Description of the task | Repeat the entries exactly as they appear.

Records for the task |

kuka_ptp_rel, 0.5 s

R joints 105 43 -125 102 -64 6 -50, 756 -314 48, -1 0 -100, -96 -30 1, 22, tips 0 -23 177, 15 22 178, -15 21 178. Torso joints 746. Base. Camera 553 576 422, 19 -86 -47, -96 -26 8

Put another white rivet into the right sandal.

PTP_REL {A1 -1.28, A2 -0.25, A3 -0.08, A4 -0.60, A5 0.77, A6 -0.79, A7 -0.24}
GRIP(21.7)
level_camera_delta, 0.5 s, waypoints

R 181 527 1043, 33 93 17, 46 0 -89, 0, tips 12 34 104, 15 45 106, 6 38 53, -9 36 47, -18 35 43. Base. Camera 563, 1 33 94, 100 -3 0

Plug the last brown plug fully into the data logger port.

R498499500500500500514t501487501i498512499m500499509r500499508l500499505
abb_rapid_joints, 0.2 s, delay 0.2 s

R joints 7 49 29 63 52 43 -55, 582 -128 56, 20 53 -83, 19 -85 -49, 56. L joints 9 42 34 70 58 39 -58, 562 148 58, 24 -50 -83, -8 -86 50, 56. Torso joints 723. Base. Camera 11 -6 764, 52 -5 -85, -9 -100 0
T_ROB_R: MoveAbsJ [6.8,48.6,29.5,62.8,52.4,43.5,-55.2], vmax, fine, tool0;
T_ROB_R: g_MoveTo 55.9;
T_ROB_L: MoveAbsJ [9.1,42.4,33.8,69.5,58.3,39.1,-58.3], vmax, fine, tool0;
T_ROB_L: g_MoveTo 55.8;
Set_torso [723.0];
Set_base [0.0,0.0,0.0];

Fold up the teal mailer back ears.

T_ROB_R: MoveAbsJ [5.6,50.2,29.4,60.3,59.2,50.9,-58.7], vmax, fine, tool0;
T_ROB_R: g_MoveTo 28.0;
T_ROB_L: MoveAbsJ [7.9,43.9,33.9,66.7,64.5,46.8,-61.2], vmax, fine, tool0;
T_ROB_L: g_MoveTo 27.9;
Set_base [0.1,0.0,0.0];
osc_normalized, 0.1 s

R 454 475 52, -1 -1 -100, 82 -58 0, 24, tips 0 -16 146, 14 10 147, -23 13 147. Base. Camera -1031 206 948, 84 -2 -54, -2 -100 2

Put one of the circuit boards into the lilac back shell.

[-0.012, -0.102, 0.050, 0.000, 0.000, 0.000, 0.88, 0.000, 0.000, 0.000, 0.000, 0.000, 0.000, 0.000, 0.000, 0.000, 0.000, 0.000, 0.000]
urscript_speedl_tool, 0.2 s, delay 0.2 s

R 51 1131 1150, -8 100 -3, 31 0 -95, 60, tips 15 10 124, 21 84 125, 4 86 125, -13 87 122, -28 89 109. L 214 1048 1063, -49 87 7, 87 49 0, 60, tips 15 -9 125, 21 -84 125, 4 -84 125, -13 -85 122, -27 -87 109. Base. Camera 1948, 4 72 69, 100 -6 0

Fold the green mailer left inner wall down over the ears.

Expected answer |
kuka_ptp_rel, 0.5 s

R joints 105 43 -125 102 -64 6 -50, 756 -314 48, -1 0 -100, -96 -30 1, 22, tips 0 -23 177, 15 22 178, -15 21 178. Torso joints 746. Base. Camera 553 576 422, 19 -86 -47, -96 -26 8

Put another white rivet into the right sandal.

PTP_REL {A1 -1.28, A2 -0.25, A3 -0.08, A4 -0.60, A5 0.77, A6 -0.79, A7 -0.24}
GRIP(21.7)
level_camera_delta, 0.5 s, waypoints

R 181 527 1043, 33 93 17, 46 0 -89, 0, tips 12 34 104, 15 45 106, 6 38 53, -9 36 47, -18 35 43. Base. Camera 563, 1 33 94, 100 -3 0

Plug the last brown plug fully into the data logger port.

R498499500500500500514t501487501i498512499m500499509r500499508l500499505
abb_rapid_joints, 0.2 s, delay 0.2 s

R joints 7 49 29 63 52 43 -55, 582 -128 56, 20 53 -83, 19 -85 -49, 56. L joints 9 42 34 70 58 39 -58, 562 148 58, 24 -50 -83, -8 -86 50, 56. Torso joints 723. Base. Camera 11 -6 764, 52 -5 -85, -9 -100 0
T_ROB_R: MoveAbsJ [6.8,48.6,29.5,62.8,52.4,43.5,-55.2], vmax, fine, tool0;
T_ROB_R: g_MoveTo 55.9;
T_ROB_L: MoveAbsJ [9.1,42.4,33.8,69.5,58.3,39.1,-58.3], vmax, fine, tool0;
T_ROB_L: g_MoveTo 55.8;
Set_torso [723.0];
Set_base [0.0,0.0,0.0];

Fold up the teal mailer back ears.

T_ROB_R: MoveAbsJ [5.6,50.2,29.4,60.3,59.2,50.9,-58.7], vmax, fine, tool0;
T_ROB_R: g_MoveTo 28.0;
T_ROB_L: MoveAbsJ [7.9,43.9,33.9,66.7,64.5,46.8,-61.2], vmax, fine, tool0;
T_ROB_L: g_MoveTo 27.9;
Set_base [0.1,0.0,0.0];
osc_normalized, 0.1 s

R 454 475 52, -1 -1 -100, 82 -58 0, 24, tips 0 -16 146, 14 10 147, -23 13 147. Base. Camera -1031 206 948, 84 -2 -54, -2 -100 2

Put one of the circuit boards into the lilac back shell.

[-0.012, -0.102, 0.050, 0.000, 0.000, 0.000, 0.88, 0.000, 0.000, 0.000, 0.000, 0.000, 0.000, 0.000, 0.000, 0.000, 0.000, 0.000, 0.000]
urscript_speedl_tool, 0.2 s, delay 0.2 s

R 51 1131 1150, -8 100 -3, 31 0 -95, 60, tips 15 10 124, 21 84 125, 4 86 125, -13 87 122, -28 89 109. L 214 1048 1063, -49 87 7, 87 49 0, 60, tips 15 -9 125, 21 -84 125, 4 -84 125, -13 -85 122, -27 -87 109. Base. Camera 1948, 4 72 69, 100 -6 0

Fold the green mailer left inner wall down over the ears.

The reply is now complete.